A natural evolution of these studies was to probe these effects in vivo. For such studies, we developed a transgenic mouse model in collaboration with Dr. Christopher Gomez from the University of Chicago. Using the αC418W transgenic model, we study the effects of a daily dose of Lipitor® (atorvastatin calcium) in the nAChRs present in diaphragm muscle endplates, lateral diffusion of endplate receptors, miniature endplate potentials, compound muscle action potentials and mice locomotor activity as well as the role of caveolin isoforms and cation overloading in endplate regulation. The significance of these results rests upon the potential implications of the altered functional and nonfunctional pools of nAChRs in humans using cholesterol-lowering drugs as a potential cause for the most serious side-effects. Furthermore, the results from these experiments raise the possibility that statins could uncover genetic defects in humans.

 

Understanding the molecular basis for the side-effects of statins is critical to prevent the collateral contraindications and also to improve therapeutic intervention in hypercholesterolemic patients. Indeed, high LDL levels place individuals at risk of suffering from coronary heart diseases. Nevertheless, while statin treatment has been successfully used to decrease serum LDL levels in hypercholesterolemic patients, a significant number of those treated suffer from unexplained painfull collateral effects impeding continued medication. Therefore, if more hypercholesterolemic patients are to benefit from low LDL levels, the underlying mechanisms behind these collateral effects must be thoroughly studied.

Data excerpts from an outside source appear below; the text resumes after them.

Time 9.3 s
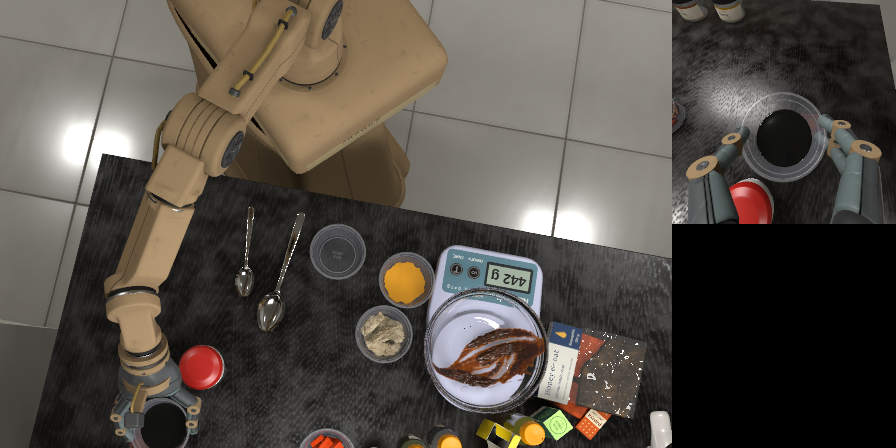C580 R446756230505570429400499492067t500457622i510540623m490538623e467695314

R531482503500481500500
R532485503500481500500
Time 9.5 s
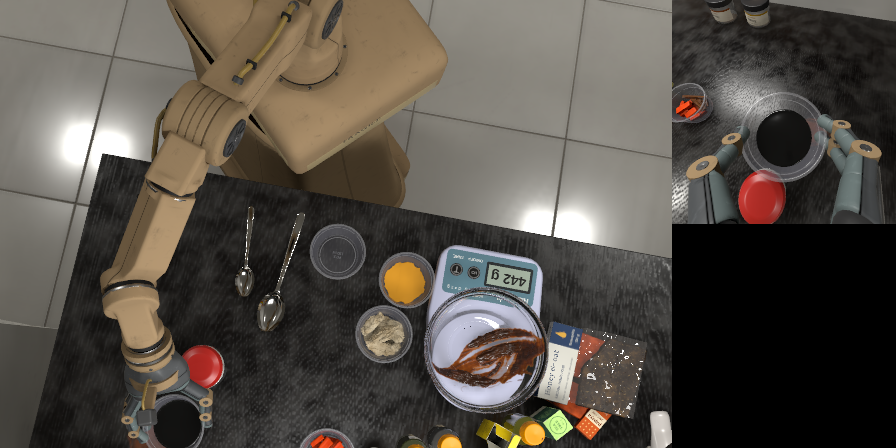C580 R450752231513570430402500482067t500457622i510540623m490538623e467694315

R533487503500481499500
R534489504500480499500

Figure 1. Cholesterol depletion produces an increase of the macroscopic response. Current traces were recorded at 100 µM ACh, -70 mV before (left) and after (right) 45 min of methyl-β-cyclodextrin exposure. In oocytes expressing WT nAChR (A and B), the average current after cholesterol depletion increased by 6.6%, as estimated from the difference between the experimental and control oocyte values (cholesterol-depleted 8.6-2.0% control; n = 11) (E). In oocytes expressing the αC418W nAChR (C and D), the average current after cholesterol depletion was 66% (100% cholesterol-depleted -34% control; n = 22) (F). Note that the increase of macroscopic response is more dramatic in the mutant αC418W. The C/P molar ratio in control oocytes is 0.51 and 0.30 in the cholesterol-depleted oocytes.

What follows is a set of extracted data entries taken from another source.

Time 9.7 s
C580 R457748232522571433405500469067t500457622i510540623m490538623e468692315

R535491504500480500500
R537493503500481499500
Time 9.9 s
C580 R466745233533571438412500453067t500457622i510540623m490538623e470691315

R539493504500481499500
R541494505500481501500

Figure 2. Cholesterol enrichment produces an inhibitory response of the nAChR. A and C, representative current traces of three different oocytes for the WT and the mutant αC418W, before and after cholesterol enrichment. The oocytes were perfused with 100 µM ACh and incubated with cholesterol liposomes for 45 min. After the incubation, oocytes were washed three times with 1 ml of MOR2 and perfused again with 100 µM ACh. In both cases there was an inhibition of the macroscopic response after cholesterol enrichment; this inhibition was more dramatic in the mutant αC418W. B and D, average percentages of inhibition of WT and αC418W nAChR after cholesterol enrichment. There was a 51.5% of inhibition of WT (n = 20) and 80.5% on the αC418W (n = 16). In both cases the controls were oocytes that were incubated with MOR2 for 45 min instead of the cholesterol-enriched liposome.

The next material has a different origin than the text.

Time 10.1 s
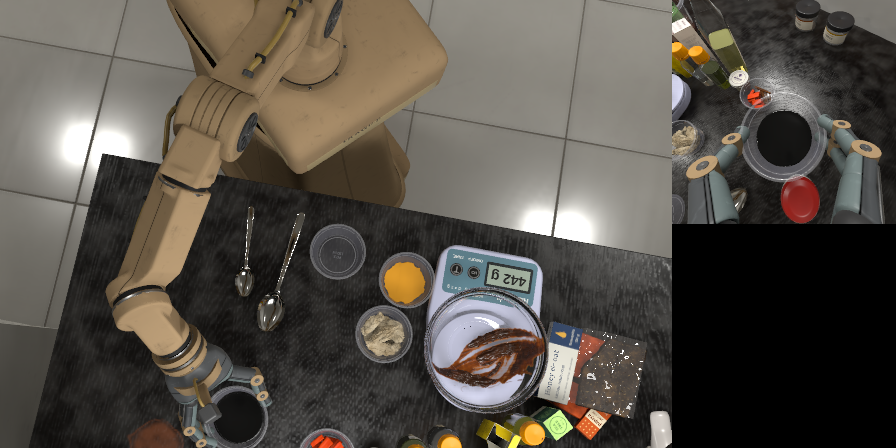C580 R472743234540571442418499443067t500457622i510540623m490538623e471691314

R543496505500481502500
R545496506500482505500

Figure 3. Aggregation of the nAChR into clusters and fractionation of membrane rafts . ( A ) Single optical slice of labeled nAChR in oocytes display the aggregation of the nAChR. Optical slices across the membrane of individual clusters (central panel) demonstrate that these may be attached or detached from the surface. ( B , C , D) αC418W clusters are larger, more densely distributed and cholesterol sensitive. ( E ) Co-fractionation and co-immunoprecipitation of the nAChR with cav1. (for details see Baez-Pagan et al., 2008).